On Soothsayers, Appeasement and Coming Out of Retirement on My Own Terms
I’m writing this because the soothsayers at Yahoo told me to do so. I opened my internet browser this morning, perused my My Yahoo homepage, and found the following horoscope staring me in the face:
Get off the artistic fence and commit yourself entirely to the process of creation. It may be music or photography that renews your sense of joy, but it’s definitely time to bring it back into your life in a big way. Don’t pressure yourself to produce an instant masterpiece, either — that is the one sure way to kill off the creative spark. Dive right in, and, most importantly, have fun!
And since I do whatever the oracles at Yahoo tell me to do, I am gingerly hopping down from my artistic fence (so as not to sprain my ankle) and committing myself half-heartedly to the process of creation. I am, of course, working under the assumption that blogging is both artistic and born through some sort of process of creation.
(As a side note, I know that technically I should use “Yahoo!” instead of “Yahoo,” but I just can’t be that excited about anything.)
I’m also taking that little piece of advise about not creating an instant masterpiece to heart. If you are looking for a masterpiece, look elsewhere please.
Now, I can not give the mystics over at Yahoo all the credit. I will admit that I have been toying with the idea of reviving Welcome to My Truth for some time now. If nothing else, not one day has gone by since October 29, 2009 that it has not nearly killed me to think that my last post fell on a Thursday. For so many long, tedious years of blogging, I religiously posted each and every weekday. If I was to take a break, I ended on a Friday and rebooted on a Monday. And then October 29, 2009 hit and I quite simply ran out of steam. I was like the Little Engine that Could without the gumption to get my tired ass up over that hill.
And, sadly, I’m still not very steamy. I am back, but I’m not back. I just can’t bear the thought of being the marathon blogger I once was. I’m older and wiser and much more tired than I ever was before and I simply can not be entertaining five times a week. If you don’t believe me, just ask my coworkers.
So I have spoken to The Powers That Be here at Welcome to My Truth and they have decided I can have my job back on my own terms. That means I’ll write when I feel like it and post what seems interesting, but you won’t be getting a daily fix of Dr. Sparky. And if you need a daily fix of Dr. Sparky, may I suggest therapy?
There you have it. I have appeased the clairvoyants at Yahoo. I have appeased the one or two of you who still remember me and have been hoping against hope that I’d someday come out of retirement just as Cher and Celine before me. And, truth me told, I have appeased myself.
I will see you soon.






For the record, I thought you might be dead for about a month because your last post fell on a Thursday.
I’m glad you’re back!
I have missed your infusion of insights here. I’m glad to see you posting again.
For the record, I commend the “post when you feel like it” approach. It takes some of the pressure off.
I was pleased as punch to hear you were publishing again. I would stop by regularly, and then I gave up, sad you had ‘gone away’. Thank you for informing me or your return. I hope you keep things regular now.

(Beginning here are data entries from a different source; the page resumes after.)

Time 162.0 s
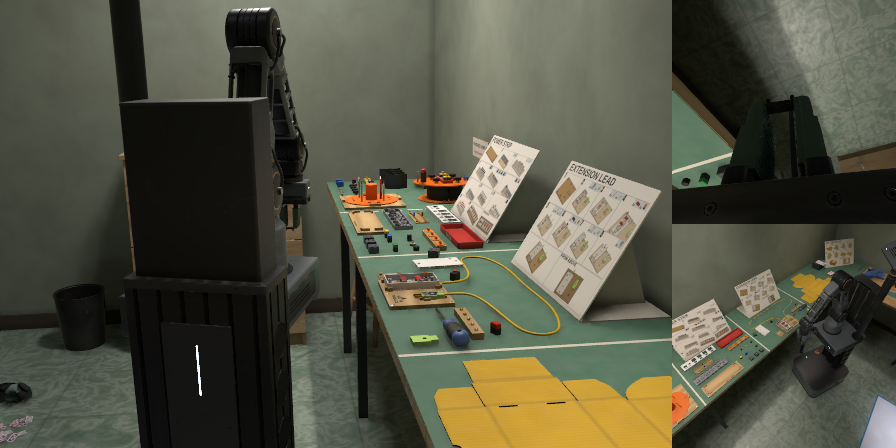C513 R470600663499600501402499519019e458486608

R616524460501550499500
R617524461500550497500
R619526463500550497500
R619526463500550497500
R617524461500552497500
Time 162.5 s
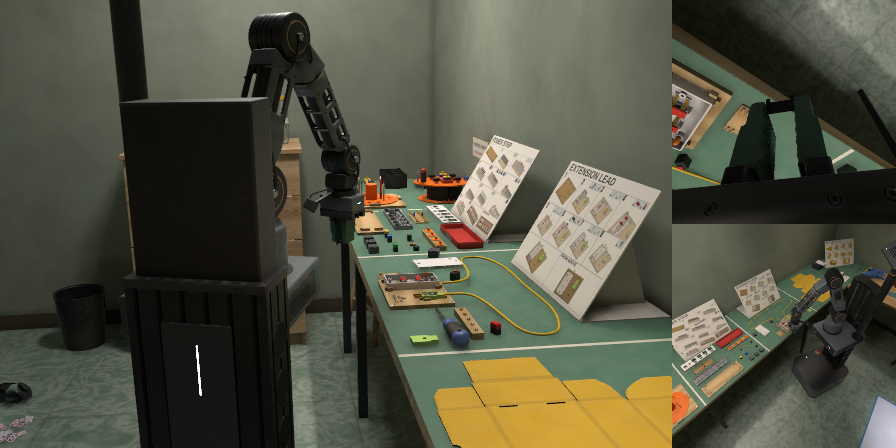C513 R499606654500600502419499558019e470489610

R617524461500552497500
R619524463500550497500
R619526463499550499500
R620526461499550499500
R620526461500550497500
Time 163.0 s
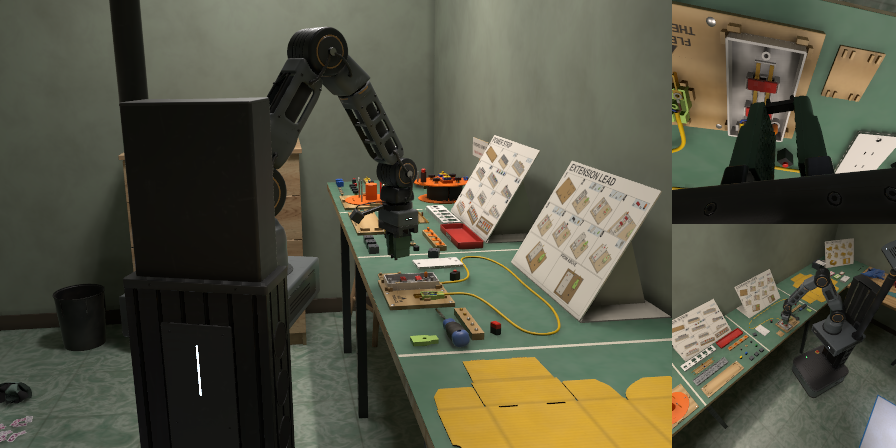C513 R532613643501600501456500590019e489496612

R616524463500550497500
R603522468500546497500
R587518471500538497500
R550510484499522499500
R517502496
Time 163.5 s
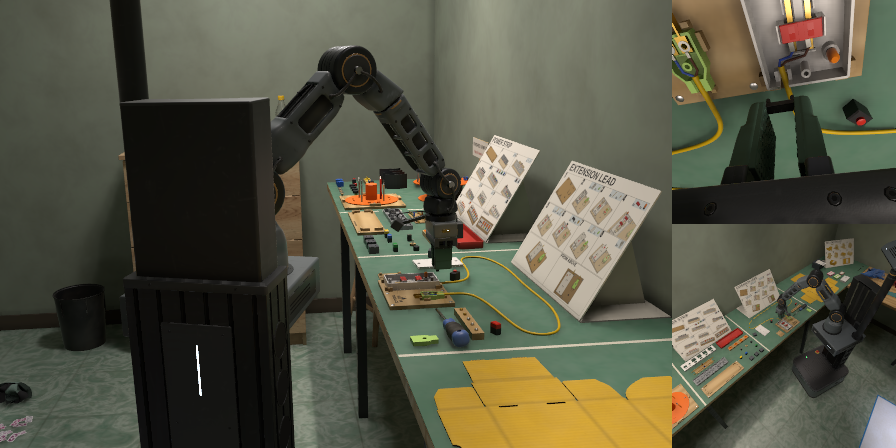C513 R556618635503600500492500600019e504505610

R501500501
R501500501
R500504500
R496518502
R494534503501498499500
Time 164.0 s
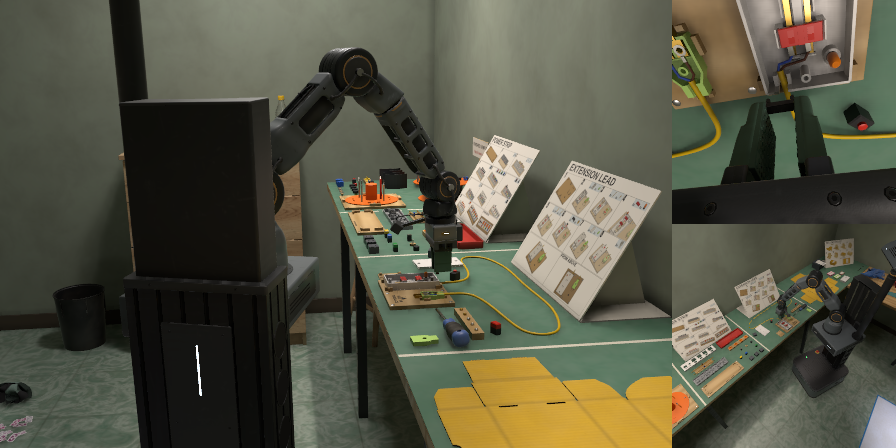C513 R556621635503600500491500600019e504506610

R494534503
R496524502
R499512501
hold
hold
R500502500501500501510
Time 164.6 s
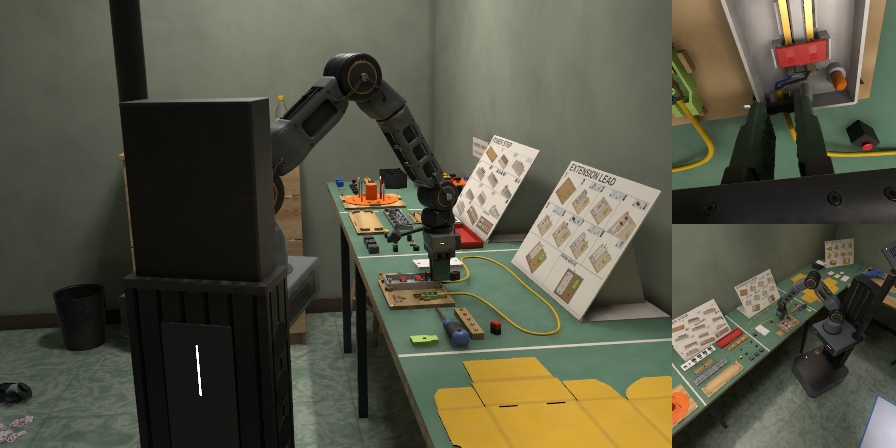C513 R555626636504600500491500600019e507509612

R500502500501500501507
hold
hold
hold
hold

Hey girl! Good to se you. Even better to see you on your own terms. Happy blogging when you feel like it. Lerve.
Oh, happy happy day. Mainly because I like to see what you are reading, and I can’t ever do that on FB. And your posts are somewhat soothing. Like an herbal tea with honey. And I never deleted you as a favorite, in hopes you would return.
OK, now that you’re (FINALLY) back, I’ll admit it…I thought something awful had happened to you. I think I e-mailed you a couple times, I checked back daily for a long time, then finally told myself to let it go….and I did, for a while. But today I thought I’d just ‘pop’ in, and there you are! I’m so happy you’re back. You’ve been on my blogroll for so long that I just couldn’t delete you. And I’m SO happy I didn’t! WELCOME BACK KOTTER! OK, I’m old—sue me!